There was a short pause of almost awkward silence, then I looked up at the two men hovering over me and said, “Can I look at the PC now?"
* * * *
It was an interesting scenario that was building in my mind that morning. Billy had been gone almost a week. The last time we were together he had been doing his math, listening to me. Then Billy had gone online. Billy loved Jaguars. Billy loved math.
Mr. Earnshaw was his calculus teacher. Mr. Earnshaw owned a black Jaguar.
So what if Mr. Earnshaw knew of Billy's love of Jaguars? What if Mr. Earnshaw—never married and all the kids liked to gossip about that—had offered Billy a ride in his Jaguar?
I booted up the PC, adjusted the headset on my mp3 player, and rolled down the history logs.

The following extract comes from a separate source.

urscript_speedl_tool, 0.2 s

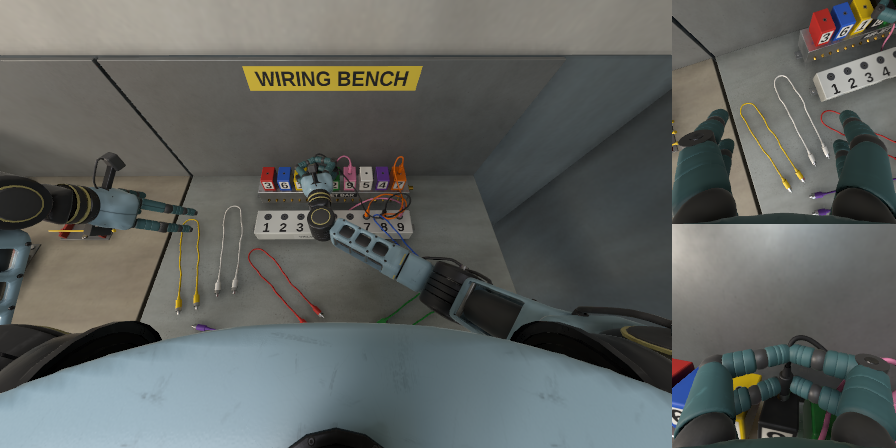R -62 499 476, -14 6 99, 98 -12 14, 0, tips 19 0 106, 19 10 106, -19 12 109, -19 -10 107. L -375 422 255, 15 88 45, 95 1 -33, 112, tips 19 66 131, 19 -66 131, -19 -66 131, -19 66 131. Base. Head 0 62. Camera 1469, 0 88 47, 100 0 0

Just outside the door a nervous police officer stood watch, looking in at me every now and then. Well I guess he was afraid I was going to mess things up, erase stuff, but if they had done their job right, they'd have made a copy of this whole hard drive...
Well, I hoped they knew what they were doing.
Anyhow, it was right there in the history: among the many URLs Billy, or someone in the Wenlow household, had visited in the days before Billy's disappearance was one for You-Talk, Vintage Motors, the Jaguar.